Uma vez, voltando do Rei das Esfihas com três amigos, levei uma batida
da policia, memorável de tão engraçada. Eu estava com um rosário no
bolso. O policial, na hora da revista, tateou-o e perguntou do que se
tratava. Falei que era um rosário. O soldado puxou aquele rosário
enorme e o meu amigo Edu caiu na risada. O Edu era chamado de Soneca
também. Tinha as pálpebras meio caídas, era cabeludo e muito magro.

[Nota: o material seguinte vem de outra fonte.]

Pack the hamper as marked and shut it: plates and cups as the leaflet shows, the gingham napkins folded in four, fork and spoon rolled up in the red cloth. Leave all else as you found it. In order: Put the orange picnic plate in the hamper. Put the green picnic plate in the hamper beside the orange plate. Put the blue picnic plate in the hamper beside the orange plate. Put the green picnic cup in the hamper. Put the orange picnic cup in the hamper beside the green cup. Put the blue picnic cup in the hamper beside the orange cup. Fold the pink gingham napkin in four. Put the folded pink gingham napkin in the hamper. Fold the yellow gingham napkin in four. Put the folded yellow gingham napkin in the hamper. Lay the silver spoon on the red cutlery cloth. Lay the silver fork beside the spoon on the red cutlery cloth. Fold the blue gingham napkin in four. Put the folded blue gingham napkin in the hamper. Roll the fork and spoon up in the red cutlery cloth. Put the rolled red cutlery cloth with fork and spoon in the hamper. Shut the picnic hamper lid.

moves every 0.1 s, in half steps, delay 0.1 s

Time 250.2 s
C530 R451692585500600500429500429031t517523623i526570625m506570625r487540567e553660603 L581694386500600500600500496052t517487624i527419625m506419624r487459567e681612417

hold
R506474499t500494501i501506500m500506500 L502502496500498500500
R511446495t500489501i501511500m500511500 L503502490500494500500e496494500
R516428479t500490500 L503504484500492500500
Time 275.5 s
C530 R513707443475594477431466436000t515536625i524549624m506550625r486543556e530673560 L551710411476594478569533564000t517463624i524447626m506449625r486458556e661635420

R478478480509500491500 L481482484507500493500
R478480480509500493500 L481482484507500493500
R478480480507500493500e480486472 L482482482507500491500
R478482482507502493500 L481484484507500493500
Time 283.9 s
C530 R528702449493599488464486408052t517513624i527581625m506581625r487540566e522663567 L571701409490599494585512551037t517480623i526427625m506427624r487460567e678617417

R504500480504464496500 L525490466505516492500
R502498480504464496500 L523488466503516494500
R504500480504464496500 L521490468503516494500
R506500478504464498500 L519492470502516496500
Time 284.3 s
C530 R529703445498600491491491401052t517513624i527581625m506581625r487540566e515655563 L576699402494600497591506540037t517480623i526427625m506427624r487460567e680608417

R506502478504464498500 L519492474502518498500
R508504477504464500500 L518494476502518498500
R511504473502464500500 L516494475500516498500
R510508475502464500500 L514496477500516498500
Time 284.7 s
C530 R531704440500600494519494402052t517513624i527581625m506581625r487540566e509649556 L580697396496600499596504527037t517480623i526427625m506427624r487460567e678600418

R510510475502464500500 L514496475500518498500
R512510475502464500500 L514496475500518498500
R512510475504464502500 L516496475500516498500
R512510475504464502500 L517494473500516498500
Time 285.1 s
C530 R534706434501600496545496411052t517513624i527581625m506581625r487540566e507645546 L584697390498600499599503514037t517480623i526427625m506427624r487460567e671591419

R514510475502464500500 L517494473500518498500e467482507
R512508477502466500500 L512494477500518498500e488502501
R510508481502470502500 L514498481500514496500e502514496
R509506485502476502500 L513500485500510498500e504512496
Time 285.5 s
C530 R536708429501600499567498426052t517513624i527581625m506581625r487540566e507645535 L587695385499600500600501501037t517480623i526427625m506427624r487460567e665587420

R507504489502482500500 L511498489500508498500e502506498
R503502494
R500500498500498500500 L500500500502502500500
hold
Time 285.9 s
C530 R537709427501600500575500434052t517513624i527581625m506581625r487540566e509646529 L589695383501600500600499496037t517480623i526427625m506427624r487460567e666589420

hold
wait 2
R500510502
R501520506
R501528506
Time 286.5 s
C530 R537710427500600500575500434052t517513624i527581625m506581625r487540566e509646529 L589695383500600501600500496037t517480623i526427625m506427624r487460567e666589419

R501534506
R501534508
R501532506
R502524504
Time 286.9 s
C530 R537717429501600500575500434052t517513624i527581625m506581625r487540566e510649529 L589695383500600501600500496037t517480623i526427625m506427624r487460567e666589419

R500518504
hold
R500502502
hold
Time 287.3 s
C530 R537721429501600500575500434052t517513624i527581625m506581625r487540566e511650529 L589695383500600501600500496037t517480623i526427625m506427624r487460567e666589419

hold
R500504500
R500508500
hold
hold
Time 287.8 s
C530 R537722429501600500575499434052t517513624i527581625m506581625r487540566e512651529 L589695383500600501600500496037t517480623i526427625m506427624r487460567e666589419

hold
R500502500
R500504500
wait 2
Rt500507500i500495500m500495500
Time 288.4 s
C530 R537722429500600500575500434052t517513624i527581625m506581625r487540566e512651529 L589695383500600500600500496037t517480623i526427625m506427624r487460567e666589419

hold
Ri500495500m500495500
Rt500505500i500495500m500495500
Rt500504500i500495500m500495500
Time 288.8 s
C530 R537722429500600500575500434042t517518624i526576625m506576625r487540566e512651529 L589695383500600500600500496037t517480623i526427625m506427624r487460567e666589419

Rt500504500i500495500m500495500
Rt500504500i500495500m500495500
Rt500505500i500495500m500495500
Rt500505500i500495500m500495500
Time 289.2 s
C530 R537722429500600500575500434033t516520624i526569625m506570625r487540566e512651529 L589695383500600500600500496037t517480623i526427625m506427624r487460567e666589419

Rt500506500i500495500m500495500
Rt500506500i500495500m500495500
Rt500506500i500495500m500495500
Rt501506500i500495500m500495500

Quase apanhou da PM nesse dia...
Quando chegamos a casa do Ricardo, não sabíamos do que riamos mais; do
incidente com a policia ou de um acontecimento anterior no
restaurante. Acontece que naquela época o Rei das Esfihas era menor e
tínhamos que esperar vagas de mesas. Umas meninas bonitinhas
desocuparam uma, e, antes que o Tadeu, lendário garcon pariense,
limpasse a mesa, nos sentamos e eu comi uma coxinha que fora deixada
ali quase intocada, com apenas uma mordida.O pessoal me chamou de
nojento, tirou o maior barato. Eu não tava nem ai... Ah os jovens...
meu Deus... É deste Pari que tenho saudades.